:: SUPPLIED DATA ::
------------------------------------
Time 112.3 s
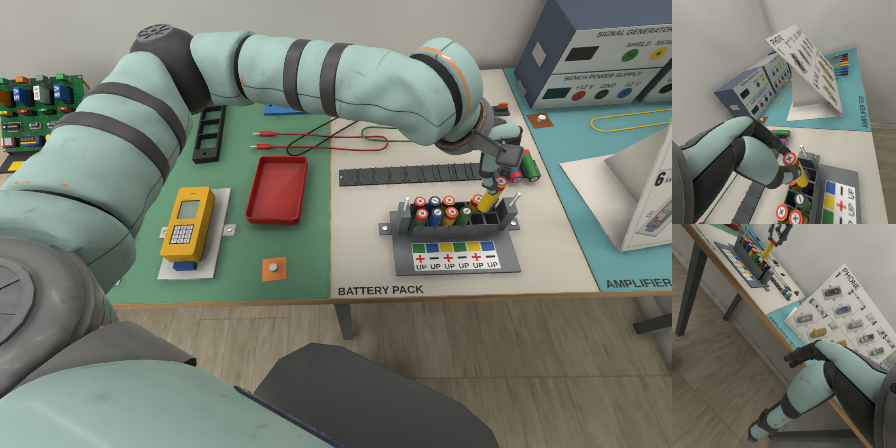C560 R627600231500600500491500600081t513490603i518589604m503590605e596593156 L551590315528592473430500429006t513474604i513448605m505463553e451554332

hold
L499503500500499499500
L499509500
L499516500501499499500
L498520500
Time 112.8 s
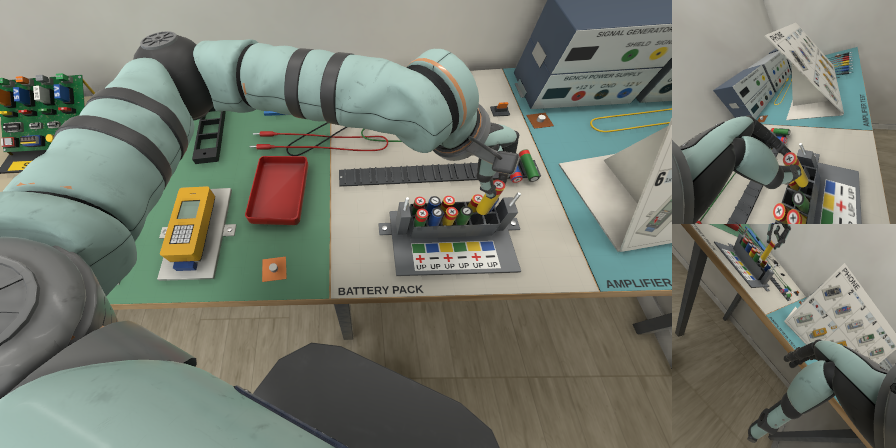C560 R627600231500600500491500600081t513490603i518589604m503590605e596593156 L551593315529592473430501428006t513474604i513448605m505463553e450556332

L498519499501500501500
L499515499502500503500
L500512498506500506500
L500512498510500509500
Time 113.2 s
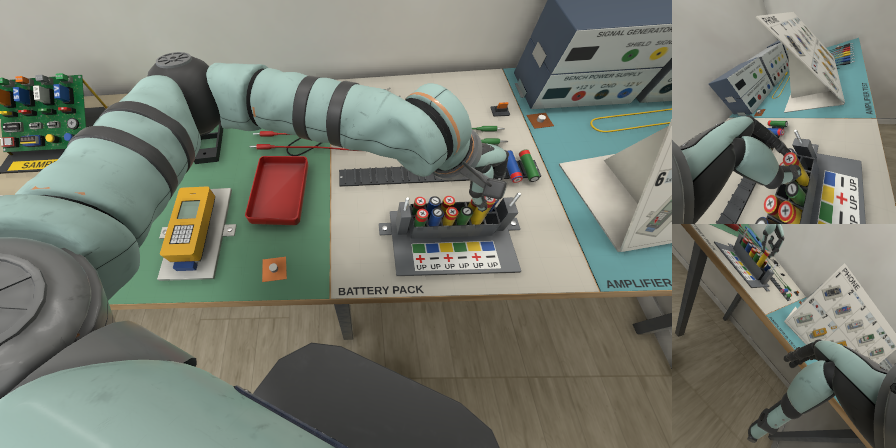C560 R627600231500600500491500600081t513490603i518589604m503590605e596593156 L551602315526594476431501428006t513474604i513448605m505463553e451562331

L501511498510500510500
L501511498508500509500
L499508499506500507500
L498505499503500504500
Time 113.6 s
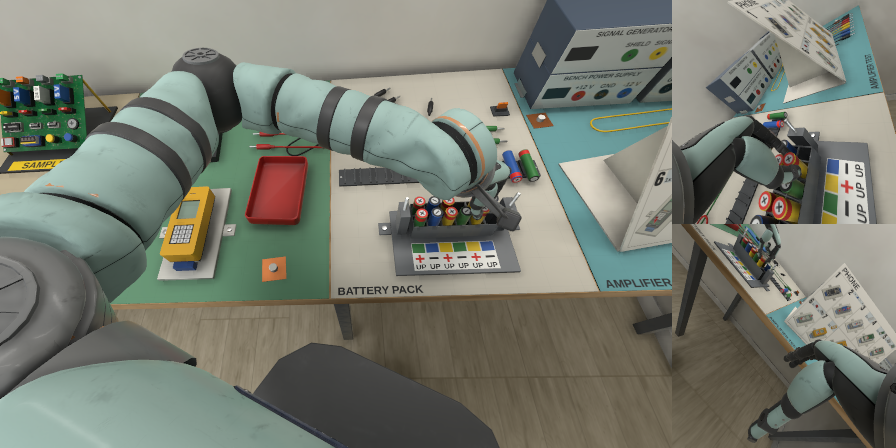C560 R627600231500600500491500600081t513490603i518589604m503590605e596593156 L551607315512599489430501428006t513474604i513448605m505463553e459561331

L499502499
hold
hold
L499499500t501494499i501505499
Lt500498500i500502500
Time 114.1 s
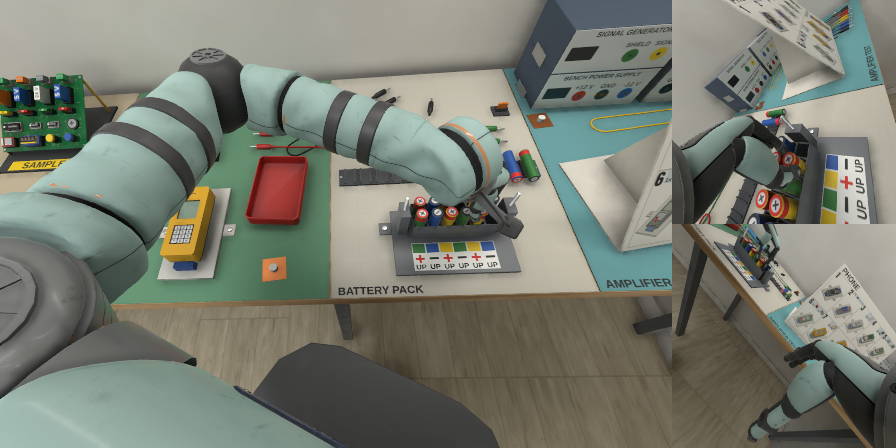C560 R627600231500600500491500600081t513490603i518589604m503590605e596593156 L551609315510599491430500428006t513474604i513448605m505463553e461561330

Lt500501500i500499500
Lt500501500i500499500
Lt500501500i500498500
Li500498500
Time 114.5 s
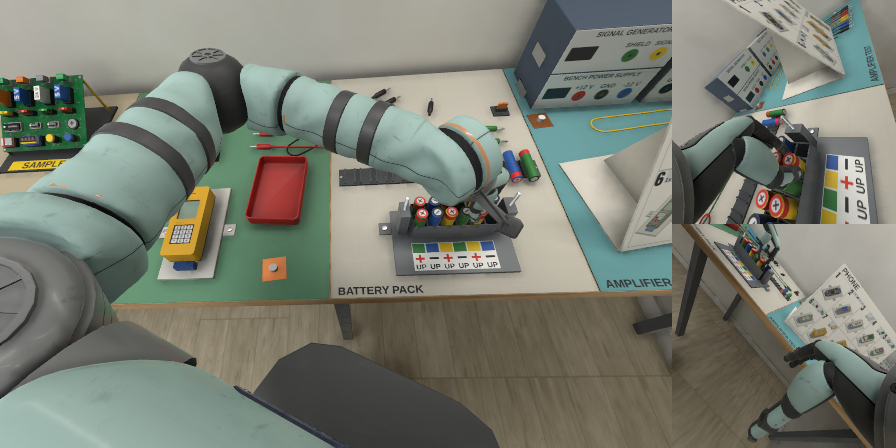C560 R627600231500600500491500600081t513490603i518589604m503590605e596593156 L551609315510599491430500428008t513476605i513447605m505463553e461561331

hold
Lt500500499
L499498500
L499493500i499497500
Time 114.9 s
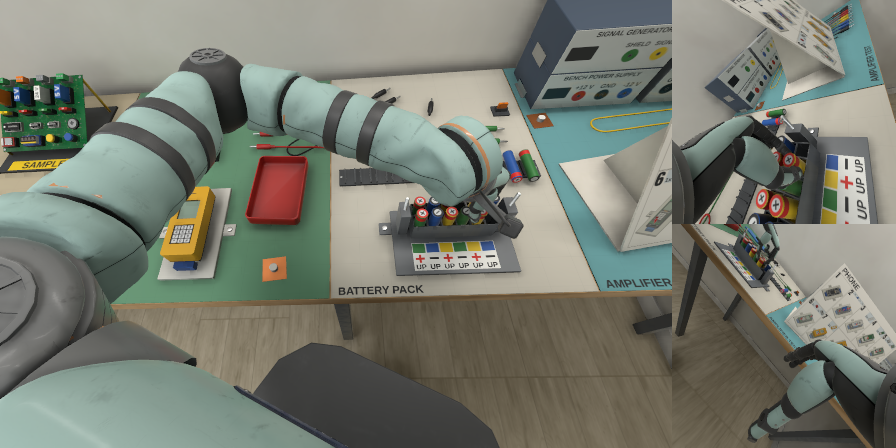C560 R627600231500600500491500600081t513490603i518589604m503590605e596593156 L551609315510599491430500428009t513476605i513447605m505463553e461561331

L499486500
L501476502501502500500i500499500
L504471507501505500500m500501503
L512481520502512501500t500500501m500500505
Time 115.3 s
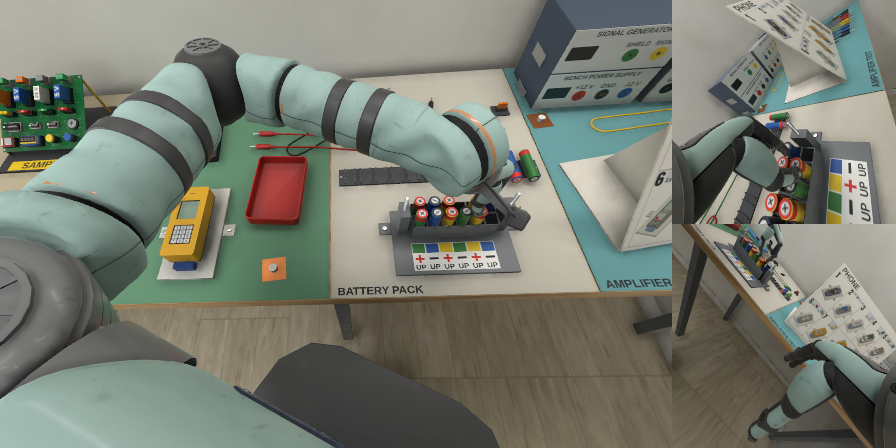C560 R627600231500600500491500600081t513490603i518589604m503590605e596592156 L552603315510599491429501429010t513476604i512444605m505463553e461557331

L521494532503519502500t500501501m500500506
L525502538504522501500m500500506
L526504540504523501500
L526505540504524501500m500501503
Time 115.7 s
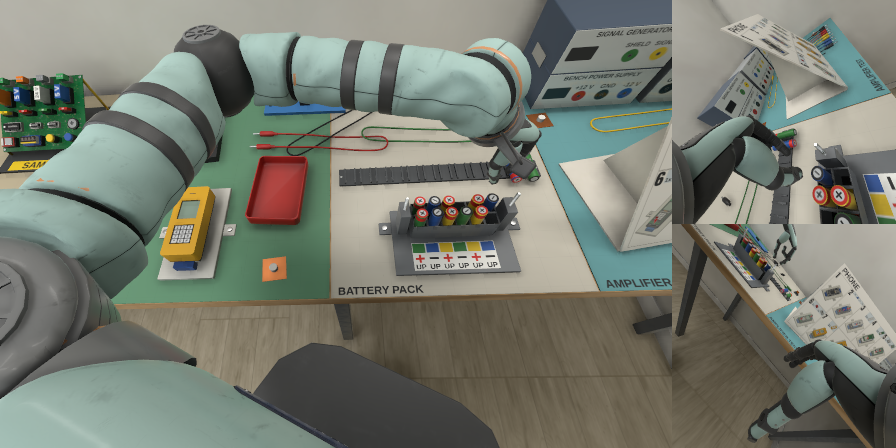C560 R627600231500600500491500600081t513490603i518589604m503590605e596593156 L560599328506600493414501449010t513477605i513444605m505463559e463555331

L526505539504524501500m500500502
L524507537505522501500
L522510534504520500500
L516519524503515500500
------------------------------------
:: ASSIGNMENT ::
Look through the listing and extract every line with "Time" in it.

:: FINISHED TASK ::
Time 112.3 s
Time 112.8 s
Time 113.2 s
Time 113.6 s
Time 114.1 s
Time 114.5 s
Time 114.9 s
Time 115.3 s
Time 115.7 s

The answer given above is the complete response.